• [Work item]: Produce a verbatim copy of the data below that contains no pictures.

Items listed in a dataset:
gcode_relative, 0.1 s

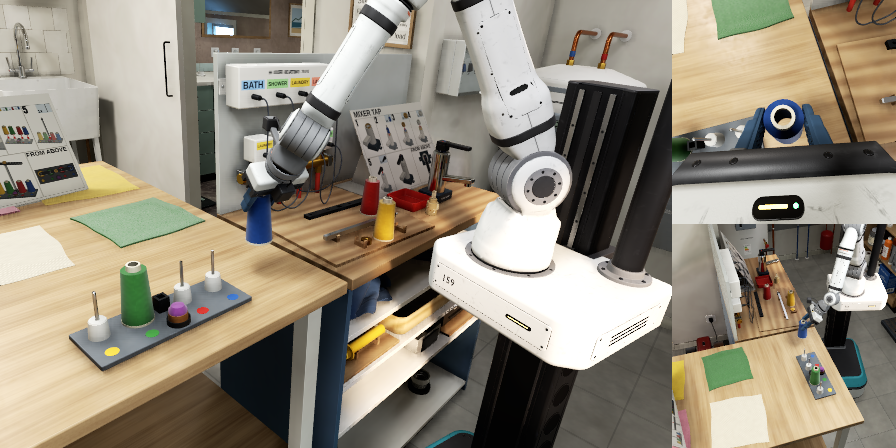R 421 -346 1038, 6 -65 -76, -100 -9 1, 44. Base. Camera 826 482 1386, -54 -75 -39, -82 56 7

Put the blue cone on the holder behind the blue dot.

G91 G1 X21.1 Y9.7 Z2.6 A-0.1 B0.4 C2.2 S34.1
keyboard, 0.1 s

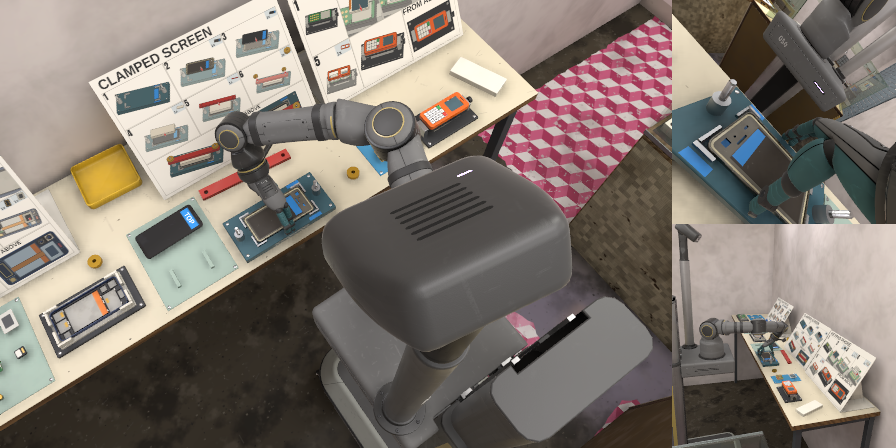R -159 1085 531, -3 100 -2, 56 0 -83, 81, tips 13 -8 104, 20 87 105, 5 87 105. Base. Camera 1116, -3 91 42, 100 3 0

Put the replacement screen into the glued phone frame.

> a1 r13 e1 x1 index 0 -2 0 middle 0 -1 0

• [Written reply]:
gcode_relative, 0.1 s

R 421 -346 1038, 6 -65 -76, -100 -9 1, 44. Base. Camera 826 482 1386, -54 -75 -39, -82 56 7

Put the blue cone on the holder behind the blue dot.

G91 G1 X21.1 Y9.7 Z2.6 A-0.1 B0.4 C2.2 S34.1
keyboard, 0.1 s

R -159 1085 531, -3 100 -2, 56 0 -83, 81, tips 13 -8 104, 20 87 105, 5 87 105. Base. Camera 1116, -3 91 42, 100 3 0

Put the replacement screen into the glued phone frame.

> a1 r13 e1 x1 index 0 -2 0 middle 0 -1 0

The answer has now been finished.